V

En las mañanas, cuando permanecía indefenso ante el espejo del baño, secretamente se admitía a sí mismo, se confesaba, que con cada día que pasaba, comenzaba a parecerse un poco más al retrato de su licencia de automovilista.

 

—LAURENCE GOUGH

 

 

—Es una ceguera temporal, por simpatía. El ojo malo arrastra al ojo bueno, lo afecta. El caso es que, durante varios años, un ojo ha estado haciendo el trabajo de los dos y entonces… Es como si el que hubiera trabajado más se quejara con el otro… Yo que usted no me preocupaba. Hasta puede ser nervioso, y como viene se va —dijo el doctor.
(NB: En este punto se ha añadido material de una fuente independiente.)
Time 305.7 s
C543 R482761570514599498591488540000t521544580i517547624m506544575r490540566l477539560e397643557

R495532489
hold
Héctor dirigió el rostro hacia la voz del hombre. Buscó un cigarrillo en la bolsa de la chamarra y se lo puso en la boca.

—¿Me lo puede encender?

Escuchó el sonido del encendedor y supuso que la llama estaba allí. Aspiró a fondo. Sintió el humo del tabaco caminando por la garganta. Localizó el cenicero tanteando y depositó el cigarrillo.
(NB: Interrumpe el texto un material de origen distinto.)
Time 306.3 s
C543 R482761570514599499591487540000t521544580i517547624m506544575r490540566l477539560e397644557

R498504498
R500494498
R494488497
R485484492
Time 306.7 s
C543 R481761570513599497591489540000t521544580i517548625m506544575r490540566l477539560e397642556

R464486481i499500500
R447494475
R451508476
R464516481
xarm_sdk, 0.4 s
—¿Usted dónde se licenció en medicina, doctor? —preguntó Héctor tratando de disipar la súbita sospecha de que se encontraba ante un dentista.

—En la Universidad de Oaxaca; no soy oculista, yo me dedico a partero, pero lo suyo es como muy clarito, ¿no? —contestó la voz anónima.

Nada es verdad del todo si no se ve, pensó Belascoarán con una sonrisa amarga destinada más a sí mismo que al doctor adivinado: barbita de chivo, chaqueta blanca con manchas de mole en una de las mangas, aventuró.

—Entonces, voy a estar ciego —hizo una pausa buscando precisar—. Una semana, un mes, unas horas, quince días… ¿Cuánto?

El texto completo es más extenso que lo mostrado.